Amén. (Hacer la petición y rezar el credo, Padrenuestro, avemaría y
gloria.)
Fue uno de los más ilustres Padres y Doctores de la
Iglesia, y convenientemente elegido, junto con San Agustín, San Juan
Crisóstomo y San Atanasio, para sostener la venerable Cátedra del
Príncipe de los Apóstoles en la tribuna de San Pedro está en Roma.
Ambrosio descendía de una antigua familia romana que, en un período
temprano, había abrazado el cristianismo y contaba entre sus
descendientes tanto mártires cristianos como altos funcionarios del
Estado. En el momento de su nacimiento, su padre, también llamado
Ambrosio, era prefecto de Galia, y como tal gobernaba los actuales
territorios de Francia, Gran Bretaña y España, junto con Tingitana en
África. Era una de las cuatro grandes prefecturas del Imperio y el cargo
más alto que podía ocupar un súbdito.
Trier, Arles y Lyon, las tres principales ciudades de la provincia, se
disputan el honor de haber dado a luz a la Santa. Era el menor de tres
hijos, siendo precedido por una hermana, Marcellina, que se convirtió en
monja, y un hermano Sátiro, quien, ante el inesperado nombramiento de
Ambrosio para el episcopado, renunció a una prefectura para vivir con él
y relevarlo. de los cuidados temporales. Hacia el año 354 murió
Ambrosio, el padre, tras lo cual la familia se trasladó a Roma. La santa
y consumada viuda recibió una gran ayuda en la formación religiosa de
sus dos hijos por el ejemplo y las admoniciones de su hija, Marcelina,
que era unos diez años mayor que Ambrosio. Marcelina ya había recibido
el velo virginal de manos de Liberio, el Romano Pontífice, y con otra
virgen consagrada vivía en casa de su madre. De ella bebió el Santo ese
amor entusiasta a la virginidad que se convirtió en su rasgo distintivo.

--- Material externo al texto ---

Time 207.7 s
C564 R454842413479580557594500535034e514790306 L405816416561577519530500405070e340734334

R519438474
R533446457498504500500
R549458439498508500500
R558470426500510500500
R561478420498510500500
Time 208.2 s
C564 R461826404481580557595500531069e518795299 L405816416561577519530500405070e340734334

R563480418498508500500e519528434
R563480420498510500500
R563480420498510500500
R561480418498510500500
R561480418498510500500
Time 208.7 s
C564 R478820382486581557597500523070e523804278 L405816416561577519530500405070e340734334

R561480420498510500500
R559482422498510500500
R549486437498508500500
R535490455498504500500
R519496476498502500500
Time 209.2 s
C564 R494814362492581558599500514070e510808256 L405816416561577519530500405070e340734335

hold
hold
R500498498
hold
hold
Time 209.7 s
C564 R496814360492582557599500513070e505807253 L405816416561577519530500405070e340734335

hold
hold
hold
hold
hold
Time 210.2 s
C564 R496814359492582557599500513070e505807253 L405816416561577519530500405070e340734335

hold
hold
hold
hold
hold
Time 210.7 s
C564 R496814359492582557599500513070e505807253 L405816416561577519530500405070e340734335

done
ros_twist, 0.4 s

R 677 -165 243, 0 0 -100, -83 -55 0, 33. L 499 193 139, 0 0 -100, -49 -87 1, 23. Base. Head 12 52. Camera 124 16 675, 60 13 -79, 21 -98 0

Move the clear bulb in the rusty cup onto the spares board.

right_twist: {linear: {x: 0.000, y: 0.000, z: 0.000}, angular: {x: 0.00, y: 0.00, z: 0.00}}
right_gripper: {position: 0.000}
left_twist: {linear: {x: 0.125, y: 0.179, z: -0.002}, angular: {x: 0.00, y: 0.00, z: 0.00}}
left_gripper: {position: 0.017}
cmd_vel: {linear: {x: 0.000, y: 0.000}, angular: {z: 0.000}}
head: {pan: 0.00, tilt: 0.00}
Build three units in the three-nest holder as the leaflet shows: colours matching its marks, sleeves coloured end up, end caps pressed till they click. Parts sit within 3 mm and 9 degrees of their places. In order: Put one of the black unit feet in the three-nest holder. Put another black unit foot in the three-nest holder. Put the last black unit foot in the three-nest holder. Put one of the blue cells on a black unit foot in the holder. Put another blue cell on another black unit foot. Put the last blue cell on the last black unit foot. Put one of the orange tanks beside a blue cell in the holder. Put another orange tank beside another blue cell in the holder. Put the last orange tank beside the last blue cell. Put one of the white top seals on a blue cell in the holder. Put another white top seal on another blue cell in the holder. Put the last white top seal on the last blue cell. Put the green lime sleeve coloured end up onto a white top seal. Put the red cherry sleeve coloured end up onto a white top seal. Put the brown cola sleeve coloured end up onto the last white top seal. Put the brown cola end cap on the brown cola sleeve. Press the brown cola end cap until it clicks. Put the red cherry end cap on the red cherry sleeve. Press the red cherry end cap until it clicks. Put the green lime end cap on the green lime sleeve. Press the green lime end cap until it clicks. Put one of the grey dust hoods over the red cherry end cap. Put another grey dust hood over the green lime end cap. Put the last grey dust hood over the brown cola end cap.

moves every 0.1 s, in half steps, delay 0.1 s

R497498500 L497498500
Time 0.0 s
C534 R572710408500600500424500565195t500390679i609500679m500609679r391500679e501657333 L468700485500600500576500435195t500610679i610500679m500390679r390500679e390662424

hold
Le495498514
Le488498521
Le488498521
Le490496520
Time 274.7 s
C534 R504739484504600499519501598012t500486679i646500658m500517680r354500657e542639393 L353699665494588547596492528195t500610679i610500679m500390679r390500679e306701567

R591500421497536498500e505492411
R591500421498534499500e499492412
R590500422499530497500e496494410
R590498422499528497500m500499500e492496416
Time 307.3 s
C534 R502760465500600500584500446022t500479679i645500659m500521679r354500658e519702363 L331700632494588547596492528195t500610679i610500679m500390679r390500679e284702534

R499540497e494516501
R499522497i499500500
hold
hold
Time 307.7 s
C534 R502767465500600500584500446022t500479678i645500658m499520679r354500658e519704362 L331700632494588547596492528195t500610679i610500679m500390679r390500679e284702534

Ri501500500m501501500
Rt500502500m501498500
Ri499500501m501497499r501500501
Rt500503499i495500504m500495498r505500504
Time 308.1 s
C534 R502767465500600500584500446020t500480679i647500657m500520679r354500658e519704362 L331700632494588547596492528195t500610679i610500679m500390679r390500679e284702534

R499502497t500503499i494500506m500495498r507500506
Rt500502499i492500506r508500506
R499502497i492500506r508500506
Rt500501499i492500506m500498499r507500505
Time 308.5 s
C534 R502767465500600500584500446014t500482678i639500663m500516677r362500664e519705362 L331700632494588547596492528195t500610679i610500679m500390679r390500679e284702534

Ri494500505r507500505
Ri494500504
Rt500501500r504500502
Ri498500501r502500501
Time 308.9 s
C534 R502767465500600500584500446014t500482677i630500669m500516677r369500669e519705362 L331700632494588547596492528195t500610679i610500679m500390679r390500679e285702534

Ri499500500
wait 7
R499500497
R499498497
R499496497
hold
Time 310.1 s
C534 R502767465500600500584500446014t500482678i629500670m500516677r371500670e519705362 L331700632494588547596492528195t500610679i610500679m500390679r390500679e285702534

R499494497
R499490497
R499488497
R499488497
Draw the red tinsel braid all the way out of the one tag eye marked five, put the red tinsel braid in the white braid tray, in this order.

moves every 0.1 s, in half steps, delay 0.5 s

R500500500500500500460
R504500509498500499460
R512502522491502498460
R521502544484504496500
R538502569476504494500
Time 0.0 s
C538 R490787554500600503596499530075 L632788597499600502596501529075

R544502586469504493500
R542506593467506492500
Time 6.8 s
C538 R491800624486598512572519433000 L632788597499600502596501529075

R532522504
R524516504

Su progreso en el conocimiento secular se mantuvo al mismo ritmo que su
crecimiento en la piedad. Fue una gran ventaja para él y para la
Iglesia que adquiriera un dominio completo de la lengua y la literatura
griegas, cuya falta es tan dolorosamente evidente en el equipo
intelectual de San Agustín y, en la época siguiente, de los grandes San
León. Con toda probabilidad, el cisma griego no habría tenido lugar si
Oriente y Occidente hubieran continuado conversando tan íntimamente como
lo hicieron San Ambrosio y San Basilio.
Al completar su
educación liberal, el Santo dedicó su atención al estudio y práctica de
la ley, y pronto se distinguió tanto por la elocuencia y habilidad de
sus alegatos en la corte del prefecto pretoriano, Anicius Probus, que
este último tomó lo incorporó a su consejo, y más tarde obtuvo para él
del emperador Valentiniano el cargo de gobernador consular de Liguria y
Æmilia, con residencia en Milán. "Ve", dijo el prefecto, con
inconsciente profecía, "no te comportes como juez, sino como obispo". No
tenemos medios de determinar cuánto tiempo retuvo el gobierno cívico de
su provincia; sólo sabemos que su administración recta y gentil ganó
para él el amor y la estima universales de sus súbditos, allanando el
camino para esa revolución repentina en su vida que pronto tendría
lugar. Esto era tanto más notable cuanto que la provincia, y
especialmente la ciudad de Milán, se encontraban en un estado de caos
religioso, debido a las persistentes maquinaciones de la facción
arriana.
obispo de Milán
Desde que el heroico obispo Dionisio, en
el año 355, fue arrastrado encadenado a su lugar de exilio en el lejano
Oriente, la antigua silla de San Bernabé había sido ocupada por el
intruso Capadocio, Auxencio, un arriano lleno de amargo odio. de la fe
católica, ignorante del latín, astuto y violento perseguidor de sus
súbditos ortodoxos. Para gran alivio de los católicos, la muerte del
pequeño tirano en 374 puso fin a una servidumbre que había durado casi
veinte años. Los obispos de la provincia, temiendo los tumultos
inevitables de una elección popular, suplicaron al emperador
Valentiniano que nombrara un sucesor por edicto imperial; él, sin
embargo, decidió que la elección debía realizarse de la manera habitual.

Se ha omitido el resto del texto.